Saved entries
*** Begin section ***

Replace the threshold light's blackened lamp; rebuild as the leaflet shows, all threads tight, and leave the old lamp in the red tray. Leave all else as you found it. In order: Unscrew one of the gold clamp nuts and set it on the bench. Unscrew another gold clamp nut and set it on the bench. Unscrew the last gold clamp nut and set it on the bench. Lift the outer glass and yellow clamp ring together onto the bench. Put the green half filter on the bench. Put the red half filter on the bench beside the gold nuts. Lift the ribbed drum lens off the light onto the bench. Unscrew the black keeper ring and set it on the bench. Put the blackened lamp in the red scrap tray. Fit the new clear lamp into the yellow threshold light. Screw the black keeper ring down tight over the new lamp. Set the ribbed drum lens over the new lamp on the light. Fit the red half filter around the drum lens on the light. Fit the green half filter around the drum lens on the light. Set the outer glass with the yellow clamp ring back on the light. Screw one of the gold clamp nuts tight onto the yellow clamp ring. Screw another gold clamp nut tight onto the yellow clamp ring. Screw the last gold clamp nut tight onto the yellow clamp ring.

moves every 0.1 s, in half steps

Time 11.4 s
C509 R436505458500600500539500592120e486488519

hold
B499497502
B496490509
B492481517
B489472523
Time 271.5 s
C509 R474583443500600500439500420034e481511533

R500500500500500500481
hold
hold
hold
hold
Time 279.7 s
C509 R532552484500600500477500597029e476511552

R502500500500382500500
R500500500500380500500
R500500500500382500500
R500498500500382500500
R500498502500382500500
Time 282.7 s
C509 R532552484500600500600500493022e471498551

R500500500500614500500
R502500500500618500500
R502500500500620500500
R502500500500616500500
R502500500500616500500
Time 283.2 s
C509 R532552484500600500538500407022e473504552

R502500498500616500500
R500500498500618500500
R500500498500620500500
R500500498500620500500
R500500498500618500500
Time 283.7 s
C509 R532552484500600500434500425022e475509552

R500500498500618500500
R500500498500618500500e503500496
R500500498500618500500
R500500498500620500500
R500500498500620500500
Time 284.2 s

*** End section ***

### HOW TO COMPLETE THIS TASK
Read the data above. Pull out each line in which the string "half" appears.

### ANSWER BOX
Replace the threshold light's blackened lamp; rebuild as the leaflet shows, all threads tight, and leave the old lamp in the red tray. Leave all else as you found it. In order: Unscrew one of the gold clamp nuts and set it on the bench. Unscrew another gold clamp nut and set it on the bench. Unscrew the last gold clamp nut and set it on the bench. Lift the outer glass and yellow clamp ring together onto the bench. Put the green half filter on the bench. Put the red half filter on the bench beside the gold nuts. Lift the ribbed drum lens off the light onto the bench. Unscrew the black keeper ring and set it on the bench. Put the blackened lamp in the red scrap tray. Fit the new clear lamp into the yellow threshold light. Screw the black keeper ring down tight over the new lamp. Set the ribbed drum lens over the new lamp on the light. Fit the red half filter around the drum lens on the light. Fit the green half filter around the drum lens on the light. Set the outer glass with the yellow clamp ring back on the light. Screw one of the gold clamp nuts tight onto the yellow clamp ring. Screw another gold clamp nut tight onto the yellow clamp ring. Screw the last gold clamp nut tight onto the yellow clamp ring.
moves every 0.1 s, in half steps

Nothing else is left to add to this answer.